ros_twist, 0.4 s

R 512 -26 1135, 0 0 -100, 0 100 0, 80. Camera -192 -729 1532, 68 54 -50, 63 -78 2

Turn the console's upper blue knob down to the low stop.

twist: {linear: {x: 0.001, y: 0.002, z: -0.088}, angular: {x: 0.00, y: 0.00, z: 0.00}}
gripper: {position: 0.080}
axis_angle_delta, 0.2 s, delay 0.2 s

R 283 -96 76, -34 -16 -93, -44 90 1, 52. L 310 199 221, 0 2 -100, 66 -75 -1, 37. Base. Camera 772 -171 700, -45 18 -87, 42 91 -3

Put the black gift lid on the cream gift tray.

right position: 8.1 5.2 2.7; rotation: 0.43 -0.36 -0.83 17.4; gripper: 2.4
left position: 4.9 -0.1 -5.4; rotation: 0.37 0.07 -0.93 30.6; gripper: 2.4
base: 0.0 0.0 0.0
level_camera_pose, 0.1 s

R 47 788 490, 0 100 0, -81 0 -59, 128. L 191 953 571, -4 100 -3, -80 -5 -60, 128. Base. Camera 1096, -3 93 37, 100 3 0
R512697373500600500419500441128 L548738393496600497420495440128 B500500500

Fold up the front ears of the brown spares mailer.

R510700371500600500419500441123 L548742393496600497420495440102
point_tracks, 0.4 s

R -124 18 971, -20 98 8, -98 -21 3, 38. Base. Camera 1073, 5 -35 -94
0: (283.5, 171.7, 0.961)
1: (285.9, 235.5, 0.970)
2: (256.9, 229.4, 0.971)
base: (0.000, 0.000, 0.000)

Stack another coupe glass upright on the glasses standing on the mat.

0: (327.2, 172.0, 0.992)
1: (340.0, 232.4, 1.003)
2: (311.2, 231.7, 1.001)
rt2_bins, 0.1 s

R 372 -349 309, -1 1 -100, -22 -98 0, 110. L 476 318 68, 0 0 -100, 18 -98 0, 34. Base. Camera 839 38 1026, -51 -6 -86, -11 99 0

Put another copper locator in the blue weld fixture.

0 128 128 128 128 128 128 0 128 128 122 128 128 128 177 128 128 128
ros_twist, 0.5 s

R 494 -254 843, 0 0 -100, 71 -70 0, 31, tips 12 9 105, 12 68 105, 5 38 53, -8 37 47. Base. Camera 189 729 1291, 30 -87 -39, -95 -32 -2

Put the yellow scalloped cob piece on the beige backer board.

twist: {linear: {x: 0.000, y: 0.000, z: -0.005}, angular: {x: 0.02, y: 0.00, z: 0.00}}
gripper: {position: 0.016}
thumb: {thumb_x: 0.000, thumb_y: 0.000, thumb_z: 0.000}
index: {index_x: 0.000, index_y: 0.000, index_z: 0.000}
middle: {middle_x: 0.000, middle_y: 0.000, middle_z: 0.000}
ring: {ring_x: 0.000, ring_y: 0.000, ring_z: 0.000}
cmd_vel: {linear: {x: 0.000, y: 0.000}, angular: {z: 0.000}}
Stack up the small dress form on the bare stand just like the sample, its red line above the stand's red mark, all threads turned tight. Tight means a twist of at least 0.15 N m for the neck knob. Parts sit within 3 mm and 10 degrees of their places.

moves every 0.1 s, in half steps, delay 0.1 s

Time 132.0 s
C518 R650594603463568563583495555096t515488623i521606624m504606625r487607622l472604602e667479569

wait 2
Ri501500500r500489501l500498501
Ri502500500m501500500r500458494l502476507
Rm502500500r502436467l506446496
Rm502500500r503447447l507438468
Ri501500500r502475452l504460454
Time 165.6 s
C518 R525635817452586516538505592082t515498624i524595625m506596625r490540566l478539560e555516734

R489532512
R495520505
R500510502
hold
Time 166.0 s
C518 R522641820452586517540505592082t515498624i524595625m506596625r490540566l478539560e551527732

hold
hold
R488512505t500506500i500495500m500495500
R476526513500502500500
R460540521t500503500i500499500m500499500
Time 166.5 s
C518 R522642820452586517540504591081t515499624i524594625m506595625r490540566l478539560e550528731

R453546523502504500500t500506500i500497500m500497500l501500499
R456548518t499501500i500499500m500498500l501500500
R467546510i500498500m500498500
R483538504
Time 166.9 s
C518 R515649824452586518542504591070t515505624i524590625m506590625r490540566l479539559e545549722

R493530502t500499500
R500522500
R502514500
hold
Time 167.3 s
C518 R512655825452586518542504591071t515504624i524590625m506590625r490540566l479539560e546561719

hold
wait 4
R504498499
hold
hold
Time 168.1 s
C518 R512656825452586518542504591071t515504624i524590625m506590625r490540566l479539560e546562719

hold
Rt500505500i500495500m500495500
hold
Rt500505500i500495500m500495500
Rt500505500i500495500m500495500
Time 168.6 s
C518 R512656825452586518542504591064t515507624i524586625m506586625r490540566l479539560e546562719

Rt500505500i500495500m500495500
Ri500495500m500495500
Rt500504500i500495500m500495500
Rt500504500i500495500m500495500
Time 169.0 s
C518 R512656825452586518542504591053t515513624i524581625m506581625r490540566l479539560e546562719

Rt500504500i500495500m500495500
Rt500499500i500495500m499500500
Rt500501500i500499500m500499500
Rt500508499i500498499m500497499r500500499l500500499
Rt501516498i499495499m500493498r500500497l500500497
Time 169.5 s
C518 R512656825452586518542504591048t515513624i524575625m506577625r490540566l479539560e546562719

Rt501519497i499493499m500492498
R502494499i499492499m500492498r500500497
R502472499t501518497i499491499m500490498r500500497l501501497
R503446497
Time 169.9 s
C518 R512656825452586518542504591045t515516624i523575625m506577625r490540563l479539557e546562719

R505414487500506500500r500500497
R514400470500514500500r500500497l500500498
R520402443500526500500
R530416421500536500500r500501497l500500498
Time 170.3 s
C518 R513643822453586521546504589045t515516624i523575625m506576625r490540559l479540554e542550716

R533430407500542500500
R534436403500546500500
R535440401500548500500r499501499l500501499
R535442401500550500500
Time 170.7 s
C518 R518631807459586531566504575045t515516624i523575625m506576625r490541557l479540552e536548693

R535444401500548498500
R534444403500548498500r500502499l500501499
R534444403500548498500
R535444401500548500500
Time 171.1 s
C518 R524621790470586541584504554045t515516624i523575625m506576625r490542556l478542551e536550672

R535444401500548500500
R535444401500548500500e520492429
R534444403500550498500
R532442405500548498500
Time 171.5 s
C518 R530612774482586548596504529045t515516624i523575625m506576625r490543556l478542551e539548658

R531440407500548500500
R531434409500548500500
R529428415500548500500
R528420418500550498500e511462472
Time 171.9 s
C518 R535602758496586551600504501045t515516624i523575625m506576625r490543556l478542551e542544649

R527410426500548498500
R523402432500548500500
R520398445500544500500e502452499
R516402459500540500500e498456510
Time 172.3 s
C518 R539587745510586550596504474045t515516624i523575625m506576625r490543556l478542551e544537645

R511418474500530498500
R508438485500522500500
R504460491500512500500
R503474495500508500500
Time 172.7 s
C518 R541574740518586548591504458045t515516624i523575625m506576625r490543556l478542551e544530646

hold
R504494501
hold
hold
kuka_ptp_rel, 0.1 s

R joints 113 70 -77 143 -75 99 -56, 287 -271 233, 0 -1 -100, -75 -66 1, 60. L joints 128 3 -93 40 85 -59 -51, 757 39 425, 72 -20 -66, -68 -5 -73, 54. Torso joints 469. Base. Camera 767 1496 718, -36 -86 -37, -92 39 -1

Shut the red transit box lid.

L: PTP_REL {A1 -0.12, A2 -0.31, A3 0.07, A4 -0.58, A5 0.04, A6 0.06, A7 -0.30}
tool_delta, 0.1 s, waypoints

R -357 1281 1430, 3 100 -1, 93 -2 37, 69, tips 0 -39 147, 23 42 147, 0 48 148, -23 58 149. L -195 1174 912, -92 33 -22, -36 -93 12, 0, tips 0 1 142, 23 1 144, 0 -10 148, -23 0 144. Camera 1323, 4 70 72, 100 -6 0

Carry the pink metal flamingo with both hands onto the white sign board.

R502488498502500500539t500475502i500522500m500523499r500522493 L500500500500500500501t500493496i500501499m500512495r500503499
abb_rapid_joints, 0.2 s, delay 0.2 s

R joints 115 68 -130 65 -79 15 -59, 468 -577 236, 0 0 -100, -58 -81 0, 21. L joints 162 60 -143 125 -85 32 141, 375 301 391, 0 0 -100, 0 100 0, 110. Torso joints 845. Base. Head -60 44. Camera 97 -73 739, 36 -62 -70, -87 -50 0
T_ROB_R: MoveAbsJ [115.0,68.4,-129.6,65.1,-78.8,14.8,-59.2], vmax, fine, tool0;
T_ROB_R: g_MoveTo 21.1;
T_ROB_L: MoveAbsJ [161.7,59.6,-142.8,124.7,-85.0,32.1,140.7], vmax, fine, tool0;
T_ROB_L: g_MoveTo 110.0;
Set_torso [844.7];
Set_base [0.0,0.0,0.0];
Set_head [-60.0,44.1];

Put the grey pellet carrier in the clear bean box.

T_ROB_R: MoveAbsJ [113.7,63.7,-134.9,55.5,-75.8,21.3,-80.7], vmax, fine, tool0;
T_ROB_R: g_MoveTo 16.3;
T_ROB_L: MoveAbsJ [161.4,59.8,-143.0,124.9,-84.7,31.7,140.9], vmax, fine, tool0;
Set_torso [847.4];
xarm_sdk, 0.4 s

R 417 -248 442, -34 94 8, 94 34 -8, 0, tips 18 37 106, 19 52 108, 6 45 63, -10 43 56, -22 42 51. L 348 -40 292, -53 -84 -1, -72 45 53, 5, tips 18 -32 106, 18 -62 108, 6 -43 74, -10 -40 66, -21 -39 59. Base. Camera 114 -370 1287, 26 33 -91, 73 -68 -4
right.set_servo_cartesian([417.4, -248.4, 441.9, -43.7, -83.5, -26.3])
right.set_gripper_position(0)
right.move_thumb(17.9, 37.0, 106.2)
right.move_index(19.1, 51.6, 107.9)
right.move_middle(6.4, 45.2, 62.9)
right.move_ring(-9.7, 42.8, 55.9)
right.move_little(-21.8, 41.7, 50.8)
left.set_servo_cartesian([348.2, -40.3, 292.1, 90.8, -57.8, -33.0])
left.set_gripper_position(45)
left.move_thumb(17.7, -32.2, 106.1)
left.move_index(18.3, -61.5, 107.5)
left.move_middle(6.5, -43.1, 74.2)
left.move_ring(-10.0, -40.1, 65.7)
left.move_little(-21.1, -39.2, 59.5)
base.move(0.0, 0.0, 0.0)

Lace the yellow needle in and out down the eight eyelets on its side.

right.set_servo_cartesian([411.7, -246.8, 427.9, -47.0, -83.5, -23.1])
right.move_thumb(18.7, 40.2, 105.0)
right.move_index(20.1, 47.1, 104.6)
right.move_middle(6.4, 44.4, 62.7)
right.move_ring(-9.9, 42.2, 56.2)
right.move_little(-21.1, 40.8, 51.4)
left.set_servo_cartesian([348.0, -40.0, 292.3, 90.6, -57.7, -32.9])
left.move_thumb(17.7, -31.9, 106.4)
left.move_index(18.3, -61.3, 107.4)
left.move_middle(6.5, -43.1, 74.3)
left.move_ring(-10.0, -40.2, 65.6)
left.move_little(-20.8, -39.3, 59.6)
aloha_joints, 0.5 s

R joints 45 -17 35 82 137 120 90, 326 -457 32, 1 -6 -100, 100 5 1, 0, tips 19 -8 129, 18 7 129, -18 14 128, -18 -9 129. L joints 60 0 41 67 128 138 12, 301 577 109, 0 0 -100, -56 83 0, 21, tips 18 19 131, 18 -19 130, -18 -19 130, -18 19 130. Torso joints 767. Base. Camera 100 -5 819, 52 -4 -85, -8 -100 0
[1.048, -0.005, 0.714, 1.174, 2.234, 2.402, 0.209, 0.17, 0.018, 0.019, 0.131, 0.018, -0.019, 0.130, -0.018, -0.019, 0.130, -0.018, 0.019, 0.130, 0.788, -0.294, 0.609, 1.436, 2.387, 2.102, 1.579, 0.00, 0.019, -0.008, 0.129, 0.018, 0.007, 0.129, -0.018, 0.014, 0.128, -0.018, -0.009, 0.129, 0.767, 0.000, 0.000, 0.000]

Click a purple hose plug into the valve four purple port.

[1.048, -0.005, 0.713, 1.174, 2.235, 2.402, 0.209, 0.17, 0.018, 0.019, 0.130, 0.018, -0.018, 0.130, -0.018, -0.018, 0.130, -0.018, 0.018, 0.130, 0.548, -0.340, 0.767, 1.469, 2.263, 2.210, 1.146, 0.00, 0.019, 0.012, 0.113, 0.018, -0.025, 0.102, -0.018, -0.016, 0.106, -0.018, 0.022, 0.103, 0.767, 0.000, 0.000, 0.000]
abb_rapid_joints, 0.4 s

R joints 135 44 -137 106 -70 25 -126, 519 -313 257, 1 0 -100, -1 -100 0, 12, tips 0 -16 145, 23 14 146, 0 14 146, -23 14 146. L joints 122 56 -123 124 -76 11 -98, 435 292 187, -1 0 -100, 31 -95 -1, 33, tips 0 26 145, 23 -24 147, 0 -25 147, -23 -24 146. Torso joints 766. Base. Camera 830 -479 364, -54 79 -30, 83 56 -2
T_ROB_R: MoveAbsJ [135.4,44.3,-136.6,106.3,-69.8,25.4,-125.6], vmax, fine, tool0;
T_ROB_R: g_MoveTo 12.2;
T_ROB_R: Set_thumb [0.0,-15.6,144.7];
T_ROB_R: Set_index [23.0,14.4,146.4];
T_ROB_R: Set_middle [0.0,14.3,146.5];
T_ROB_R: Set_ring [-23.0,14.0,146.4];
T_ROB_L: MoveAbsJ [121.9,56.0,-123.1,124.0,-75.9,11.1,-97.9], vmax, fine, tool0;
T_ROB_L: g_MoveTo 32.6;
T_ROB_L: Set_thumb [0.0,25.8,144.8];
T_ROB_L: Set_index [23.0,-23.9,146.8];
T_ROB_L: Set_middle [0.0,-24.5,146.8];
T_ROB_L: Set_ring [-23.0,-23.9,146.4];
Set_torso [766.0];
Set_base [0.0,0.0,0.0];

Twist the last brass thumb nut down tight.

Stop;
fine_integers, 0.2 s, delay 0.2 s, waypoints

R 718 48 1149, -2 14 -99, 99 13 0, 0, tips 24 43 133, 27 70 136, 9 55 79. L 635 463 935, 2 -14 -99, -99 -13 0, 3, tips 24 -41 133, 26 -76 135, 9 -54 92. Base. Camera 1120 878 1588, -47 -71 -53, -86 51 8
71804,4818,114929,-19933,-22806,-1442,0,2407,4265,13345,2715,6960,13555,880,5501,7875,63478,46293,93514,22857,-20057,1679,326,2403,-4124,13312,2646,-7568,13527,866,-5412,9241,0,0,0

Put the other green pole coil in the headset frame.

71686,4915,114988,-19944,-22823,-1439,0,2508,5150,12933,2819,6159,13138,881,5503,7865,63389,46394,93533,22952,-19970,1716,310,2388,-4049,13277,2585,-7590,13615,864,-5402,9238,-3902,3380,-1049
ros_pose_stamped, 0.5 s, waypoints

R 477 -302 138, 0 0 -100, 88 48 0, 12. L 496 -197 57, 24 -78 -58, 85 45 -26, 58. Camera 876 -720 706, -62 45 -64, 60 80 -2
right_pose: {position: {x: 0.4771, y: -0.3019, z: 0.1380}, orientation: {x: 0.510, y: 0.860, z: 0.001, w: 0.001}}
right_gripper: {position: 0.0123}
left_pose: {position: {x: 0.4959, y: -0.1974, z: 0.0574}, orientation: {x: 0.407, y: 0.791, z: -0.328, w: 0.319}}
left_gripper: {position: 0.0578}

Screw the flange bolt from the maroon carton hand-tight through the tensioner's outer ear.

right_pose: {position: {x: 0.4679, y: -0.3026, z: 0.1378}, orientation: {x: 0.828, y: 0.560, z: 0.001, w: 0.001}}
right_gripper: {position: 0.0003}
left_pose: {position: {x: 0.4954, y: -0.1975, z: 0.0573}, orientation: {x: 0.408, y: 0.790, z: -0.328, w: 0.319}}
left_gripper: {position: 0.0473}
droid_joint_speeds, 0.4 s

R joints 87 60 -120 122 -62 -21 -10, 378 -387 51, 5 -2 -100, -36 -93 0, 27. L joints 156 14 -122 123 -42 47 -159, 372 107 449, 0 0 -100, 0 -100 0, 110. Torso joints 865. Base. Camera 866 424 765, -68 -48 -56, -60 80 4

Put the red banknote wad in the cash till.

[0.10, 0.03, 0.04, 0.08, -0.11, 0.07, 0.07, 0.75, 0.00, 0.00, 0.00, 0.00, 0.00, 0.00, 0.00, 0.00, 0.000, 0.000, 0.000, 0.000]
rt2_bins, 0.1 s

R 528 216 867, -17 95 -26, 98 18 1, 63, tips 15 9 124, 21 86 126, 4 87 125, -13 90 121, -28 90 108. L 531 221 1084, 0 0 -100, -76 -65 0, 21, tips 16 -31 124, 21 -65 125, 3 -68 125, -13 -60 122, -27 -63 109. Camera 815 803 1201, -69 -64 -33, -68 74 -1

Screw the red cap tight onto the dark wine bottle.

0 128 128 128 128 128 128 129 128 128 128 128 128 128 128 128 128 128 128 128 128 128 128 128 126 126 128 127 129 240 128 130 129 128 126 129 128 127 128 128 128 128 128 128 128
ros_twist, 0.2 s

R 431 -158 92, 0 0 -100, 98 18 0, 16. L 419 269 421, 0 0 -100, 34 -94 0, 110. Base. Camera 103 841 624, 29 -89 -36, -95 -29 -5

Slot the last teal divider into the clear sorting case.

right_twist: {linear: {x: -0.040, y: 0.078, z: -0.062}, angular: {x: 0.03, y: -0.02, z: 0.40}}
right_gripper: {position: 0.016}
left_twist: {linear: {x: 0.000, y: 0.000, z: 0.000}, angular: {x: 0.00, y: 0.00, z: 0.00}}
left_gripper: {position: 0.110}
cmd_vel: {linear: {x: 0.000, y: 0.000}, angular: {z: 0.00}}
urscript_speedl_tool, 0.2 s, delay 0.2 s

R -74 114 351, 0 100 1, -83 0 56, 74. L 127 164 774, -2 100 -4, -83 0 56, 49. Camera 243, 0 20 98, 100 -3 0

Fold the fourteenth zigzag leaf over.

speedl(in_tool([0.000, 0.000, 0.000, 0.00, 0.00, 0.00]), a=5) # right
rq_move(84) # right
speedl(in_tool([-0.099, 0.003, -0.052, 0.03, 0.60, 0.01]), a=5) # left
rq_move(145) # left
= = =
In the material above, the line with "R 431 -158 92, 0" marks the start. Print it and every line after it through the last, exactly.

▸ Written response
R 431 -158 92, 0 0 -100, 98 18 0, 16. L 419 269 421, 0 0 -100, 34 -94 0, 110. Base. Camera 103 841 624, 29 -89 -36, -95 -29 -5

Slot the last teal divider into the clear sorting case.

right_twist: {linear: {x: -0.040, y: 0.078, z: -0.062}, angular: {x: 0.03, y: -0.02, z: 0.40}}
right_gripper: {position: 0.016}
left_twist: {linear: {x: 0.000, y: 0.000, z: 0.000}, angular: {x: 0.00, y: 0.00, z: 0.00}}
left_gripper: {position: 0.110}
cmd_vel: {linear: {x: 0.000, y: 0.000}, angular: {z: 0.00}}
urscript_speedl_tool, 0.2 s, delay 0.2 s

R -74 114 351, 0 100 1, -83 0 56, 74. L 127 164 774, -2 100 -4, -83 0 56, 49. Camera 243, 0 20 98, 100 -3 0

Fold the fourteenth zigzag leaf over.

speedl(in_tool([0.000, 0.000, 0.000, 0.00, 0.00, 0.00]), a=5) # right
rq_move(84) # right
speedl(in_tool([-0.099, 0.003, -0.052, 0.03, 0.60, 0.01]), a=5) # left
rq_move(145) # left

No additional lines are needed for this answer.